The perils of categorizing continuous variables
Many times, researchers will categorize continuous variables. For example, birth weight of human infants is often categorized as “low birth weight” vs. “normal”; sometimes it is “very low birth weight”, “low birth weight” and normal. The cutoff for low birth weight is usually 2.5 kg. IQ tests are categorized with labels such as “gifted”. Depression tests are categorized. And so on. This rarely makes sense, either statistically or substantively.From a statistical point of view, categorizing a continuous (or nearly continuous) variable throws away information, leading (nearly always) to less power.

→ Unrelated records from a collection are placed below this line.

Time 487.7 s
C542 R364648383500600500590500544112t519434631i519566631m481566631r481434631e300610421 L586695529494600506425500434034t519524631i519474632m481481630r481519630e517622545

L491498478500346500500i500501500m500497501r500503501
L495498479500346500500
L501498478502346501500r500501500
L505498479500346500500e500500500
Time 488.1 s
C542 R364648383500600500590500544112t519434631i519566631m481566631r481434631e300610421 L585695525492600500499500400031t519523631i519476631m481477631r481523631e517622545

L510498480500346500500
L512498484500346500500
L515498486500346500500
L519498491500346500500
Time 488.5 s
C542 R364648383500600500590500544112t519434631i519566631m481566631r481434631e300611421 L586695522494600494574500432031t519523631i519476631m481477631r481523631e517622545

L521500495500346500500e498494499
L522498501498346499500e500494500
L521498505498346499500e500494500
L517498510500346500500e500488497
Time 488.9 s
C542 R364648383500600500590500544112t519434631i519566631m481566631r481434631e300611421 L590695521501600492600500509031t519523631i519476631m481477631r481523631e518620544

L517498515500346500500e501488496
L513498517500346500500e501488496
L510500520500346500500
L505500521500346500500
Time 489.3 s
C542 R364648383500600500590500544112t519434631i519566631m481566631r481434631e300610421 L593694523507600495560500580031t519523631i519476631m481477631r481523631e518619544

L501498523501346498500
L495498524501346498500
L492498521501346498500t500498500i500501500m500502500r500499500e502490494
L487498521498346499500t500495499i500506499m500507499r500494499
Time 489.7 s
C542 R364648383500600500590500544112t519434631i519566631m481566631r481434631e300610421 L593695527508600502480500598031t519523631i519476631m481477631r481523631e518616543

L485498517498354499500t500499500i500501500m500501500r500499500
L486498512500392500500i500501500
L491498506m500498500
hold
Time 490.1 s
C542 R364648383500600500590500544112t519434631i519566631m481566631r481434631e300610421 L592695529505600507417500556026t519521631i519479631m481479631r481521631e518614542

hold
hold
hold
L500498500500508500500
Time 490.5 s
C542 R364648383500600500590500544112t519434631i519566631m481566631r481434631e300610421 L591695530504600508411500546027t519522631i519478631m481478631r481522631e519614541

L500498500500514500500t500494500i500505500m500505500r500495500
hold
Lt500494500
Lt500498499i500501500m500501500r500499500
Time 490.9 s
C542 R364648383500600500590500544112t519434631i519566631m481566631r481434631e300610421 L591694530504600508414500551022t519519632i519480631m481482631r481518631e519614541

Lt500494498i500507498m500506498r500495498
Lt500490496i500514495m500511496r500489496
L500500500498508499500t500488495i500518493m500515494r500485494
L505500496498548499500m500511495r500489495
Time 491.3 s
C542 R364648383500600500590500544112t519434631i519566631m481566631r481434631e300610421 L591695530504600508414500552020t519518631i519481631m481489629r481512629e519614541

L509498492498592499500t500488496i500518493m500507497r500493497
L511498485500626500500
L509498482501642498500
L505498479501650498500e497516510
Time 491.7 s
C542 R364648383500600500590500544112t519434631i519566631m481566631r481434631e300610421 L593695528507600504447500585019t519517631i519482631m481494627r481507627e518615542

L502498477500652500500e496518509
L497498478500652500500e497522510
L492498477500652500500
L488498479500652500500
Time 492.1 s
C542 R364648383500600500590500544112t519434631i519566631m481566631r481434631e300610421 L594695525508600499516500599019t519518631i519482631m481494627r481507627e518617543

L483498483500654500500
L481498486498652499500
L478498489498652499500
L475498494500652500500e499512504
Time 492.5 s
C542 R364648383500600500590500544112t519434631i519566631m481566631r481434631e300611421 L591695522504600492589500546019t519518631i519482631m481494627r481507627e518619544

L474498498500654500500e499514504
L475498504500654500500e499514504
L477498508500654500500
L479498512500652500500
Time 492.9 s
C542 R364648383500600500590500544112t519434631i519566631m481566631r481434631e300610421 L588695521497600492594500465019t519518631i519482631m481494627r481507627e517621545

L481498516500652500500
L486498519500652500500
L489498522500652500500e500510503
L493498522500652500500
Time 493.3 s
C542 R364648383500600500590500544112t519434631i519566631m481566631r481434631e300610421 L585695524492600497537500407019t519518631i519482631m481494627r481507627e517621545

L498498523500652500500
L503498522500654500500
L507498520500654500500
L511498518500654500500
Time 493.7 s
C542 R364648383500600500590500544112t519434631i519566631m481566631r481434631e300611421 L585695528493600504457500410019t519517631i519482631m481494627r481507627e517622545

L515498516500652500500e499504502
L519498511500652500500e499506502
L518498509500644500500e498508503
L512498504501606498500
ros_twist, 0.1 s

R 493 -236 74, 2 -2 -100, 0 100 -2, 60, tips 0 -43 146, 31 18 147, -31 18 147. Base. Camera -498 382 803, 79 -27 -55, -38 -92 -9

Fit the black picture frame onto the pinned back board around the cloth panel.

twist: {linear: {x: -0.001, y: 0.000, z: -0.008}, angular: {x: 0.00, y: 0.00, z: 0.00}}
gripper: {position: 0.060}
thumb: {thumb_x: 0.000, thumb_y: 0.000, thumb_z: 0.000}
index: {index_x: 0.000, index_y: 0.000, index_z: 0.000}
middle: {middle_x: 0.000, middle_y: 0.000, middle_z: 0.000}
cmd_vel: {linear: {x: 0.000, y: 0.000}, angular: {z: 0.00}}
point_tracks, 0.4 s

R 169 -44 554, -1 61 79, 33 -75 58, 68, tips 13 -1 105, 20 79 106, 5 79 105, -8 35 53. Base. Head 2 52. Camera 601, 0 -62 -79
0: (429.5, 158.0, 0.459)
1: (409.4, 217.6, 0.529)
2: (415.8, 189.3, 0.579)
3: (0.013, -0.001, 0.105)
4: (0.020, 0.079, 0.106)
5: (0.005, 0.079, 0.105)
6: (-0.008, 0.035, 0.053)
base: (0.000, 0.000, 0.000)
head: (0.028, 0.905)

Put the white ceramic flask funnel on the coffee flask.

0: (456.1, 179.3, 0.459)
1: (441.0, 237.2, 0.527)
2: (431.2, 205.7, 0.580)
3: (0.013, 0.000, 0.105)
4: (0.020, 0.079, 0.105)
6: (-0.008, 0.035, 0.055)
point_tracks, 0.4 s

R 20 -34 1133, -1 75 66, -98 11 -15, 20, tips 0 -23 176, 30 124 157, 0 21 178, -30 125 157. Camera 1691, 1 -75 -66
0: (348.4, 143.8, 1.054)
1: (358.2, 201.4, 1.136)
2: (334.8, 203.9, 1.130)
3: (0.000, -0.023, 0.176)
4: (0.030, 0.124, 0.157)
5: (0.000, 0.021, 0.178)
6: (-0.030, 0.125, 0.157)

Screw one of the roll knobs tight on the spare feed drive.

It also assumes that we have any cutoff exactly right.
Substantively, it invokes “magical thinking” – that is, that something huge happens at the cutoff. E.g., with the birth weight example, a baby of 2.49 kg is treated as being very different than one of 2.51 kg, but very like one of 1.51 kg (if there is a 3rd category of “very low birth weight”). There’s no biological reason to think this happens. Substantive experts sometimes argue for cutoffs because they aid diagnosis and treatment, but this is only true if diagnosis is based on only one symptom and if treatment is dichotomous. This may sometimes be the case, but it is rare. Neonates are not diagnosed based solely on weight (there is also APGAR score, length of pregnancy and other factors) and treatment is not dichotomous. It is true that a baby will either be in intensive care or not. But, even if not in the NICU, hospital staff can be informed that a baby is at some risk. Babies can stay longer (or shorter) times in the hospital. New parents can be given varied advice, and so on.
Another example is depression. We can diagnose depression based on psychological tests such as the Beck Depression Inventory. But categorizing people still doesn’t make that much sense. People range on depression along a continuum. Treatment also varies. Neither psychotherapy nor drug treatment are dichotomous. Therapy can be more or less frequent. Dosages of drugs can be higher or lower. Nor should we diagnose depression based solely on the scores on one test – not when other symptoms are available.
So, does categorization ever make sense? Yes. There may be some situations where treatment really is dichotomous (although it is surprisingly difficult to think of them). In addition, sometimes there really is a big gap. For example, if looking at consumption of alcohol among teens and young adults, the age where drinking becomes legal would be key. Even here, though, there may be better models, such as spline regression.
I totally agree with your conclusion. I wrote a similar blog ’9. Dichotomization as the Devil’s Tool’ at http://www.AllenFleishmanBiostatistics. In it, I pointed out that at the BEST, one would need to increase N by at least 60% to compensate for the loss of information. Under more realistic assumptions (i.e., not dichotomization at the median) the N would need to increase by a factor of 4.
Another consideration is that dichotomized data assumes very large N. Finally, many common design elements (covariates, strata, interactions) are not easily tested by analyses of dichotomous data.
Thanks Allen. I will check out your blog.